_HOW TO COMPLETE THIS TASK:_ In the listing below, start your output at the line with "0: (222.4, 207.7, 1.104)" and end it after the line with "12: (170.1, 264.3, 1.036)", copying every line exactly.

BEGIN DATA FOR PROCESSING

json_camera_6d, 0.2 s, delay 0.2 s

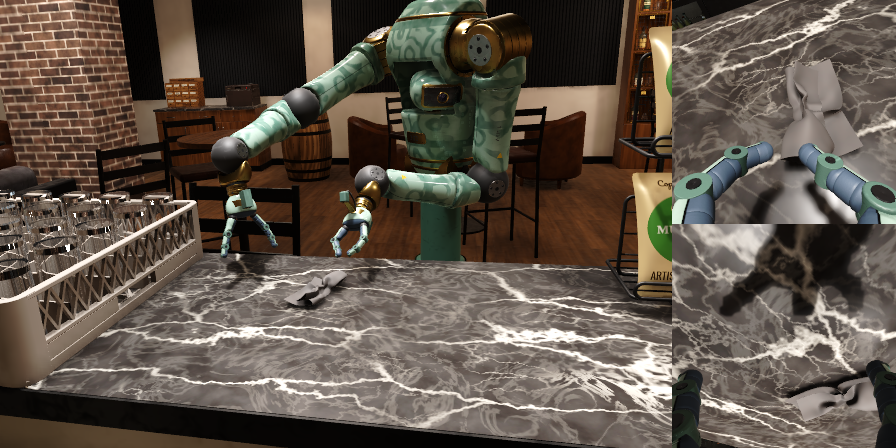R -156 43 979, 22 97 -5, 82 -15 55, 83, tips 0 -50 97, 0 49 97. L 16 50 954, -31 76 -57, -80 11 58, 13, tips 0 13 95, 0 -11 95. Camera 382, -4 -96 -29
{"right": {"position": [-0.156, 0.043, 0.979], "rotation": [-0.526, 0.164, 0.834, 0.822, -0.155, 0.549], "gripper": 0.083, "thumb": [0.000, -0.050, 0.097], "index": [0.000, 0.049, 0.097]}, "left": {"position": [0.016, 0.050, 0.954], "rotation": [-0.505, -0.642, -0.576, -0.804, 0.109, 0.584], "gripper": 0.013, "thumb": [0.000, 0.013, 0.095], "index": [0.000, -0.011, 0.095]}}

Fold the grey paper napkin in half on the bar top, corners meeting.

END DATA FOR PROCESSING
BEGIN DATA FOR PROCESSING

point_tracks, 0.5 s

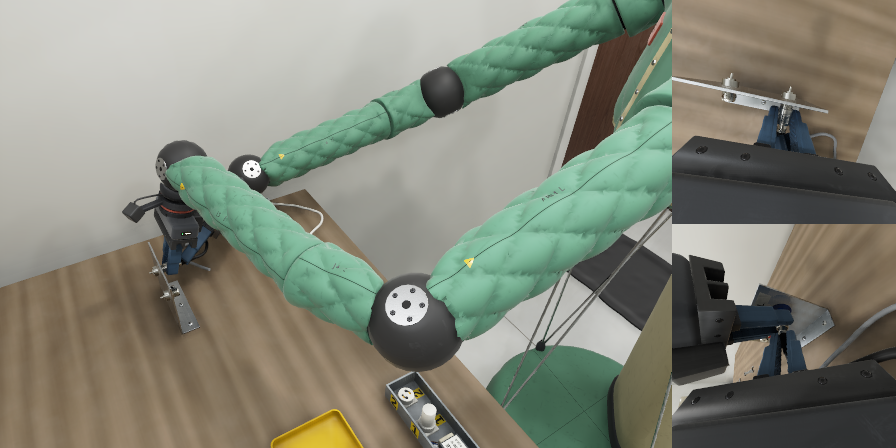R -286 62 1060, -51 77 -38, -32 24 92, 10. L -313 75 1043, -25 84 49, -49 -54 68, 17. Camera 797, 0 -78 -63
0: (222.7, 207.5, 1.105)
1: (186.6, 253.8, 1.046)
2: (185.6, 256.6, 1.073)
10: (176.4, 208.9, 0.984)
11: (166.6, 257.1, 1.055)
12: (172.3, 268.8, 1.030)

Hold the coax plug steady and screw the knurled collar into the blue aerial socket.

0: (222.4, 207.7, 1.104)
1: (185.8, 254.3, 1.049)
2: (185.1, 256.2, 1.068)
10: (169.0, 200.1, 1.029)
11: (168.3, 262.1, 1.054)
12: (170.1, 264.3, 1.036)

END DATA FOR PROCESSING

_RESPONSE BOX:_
0: (222.4, 207.7, 1.104)
1: (185.8, 254.3, 1.049)
2: (185.1, 256.2, 1.068)
10: (169.0, 200.1, 1.029)
11: (168.3, 262.1, 1.054)
12: (170.1, 264.3, 1.036)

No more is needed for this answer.